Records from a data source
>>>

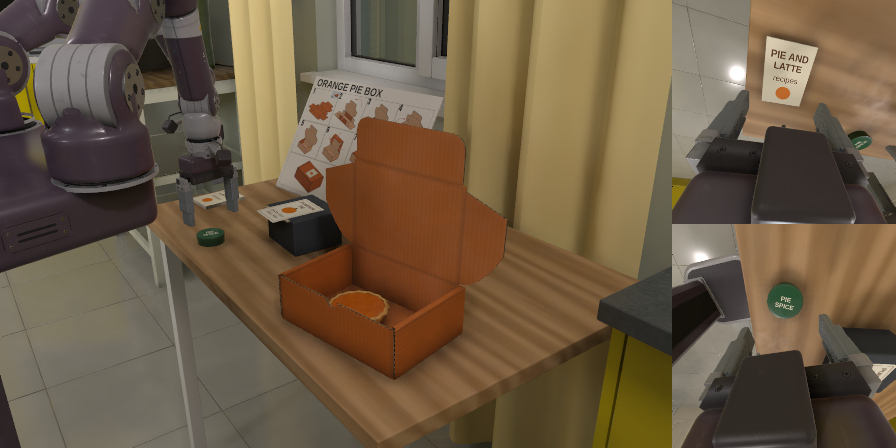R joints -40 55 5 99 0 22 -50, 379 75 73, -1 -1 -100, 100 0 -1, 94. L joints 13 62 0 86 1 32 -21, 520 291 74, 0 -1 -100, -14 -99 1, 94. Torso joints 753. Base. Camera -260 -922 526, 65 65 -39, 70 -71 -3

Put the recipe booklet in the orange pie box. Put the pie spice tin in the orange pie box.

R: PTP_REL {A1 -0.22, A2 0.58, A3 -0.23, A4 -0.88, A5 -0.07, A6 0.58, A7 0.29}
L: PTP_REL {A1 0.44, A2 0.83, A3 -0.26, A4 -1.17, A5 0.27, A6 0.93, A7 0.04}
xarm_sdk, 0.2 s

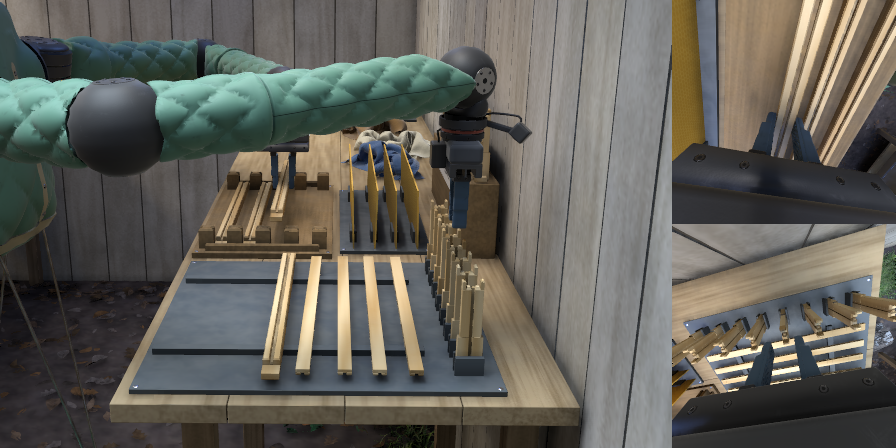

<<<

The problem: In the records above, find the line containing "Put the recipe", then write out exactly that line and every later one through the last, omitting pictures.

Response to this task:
Put the recipe booklet in the orange pie box. Put the pie spice tin in the orange pie box.

R: PTP_REL {A1 -0.22, A2 0.58, A3 -0.23, A4 -0.88, A5 -0.07, A6 0.58, A7 0.29}
L: PTP_REL {A1 0.44, A2 0.83, A3 -0.26, A4 -1.17, A5 0.27, A6 0.93, A7 0.04}
xarm_sdk, 0.2 s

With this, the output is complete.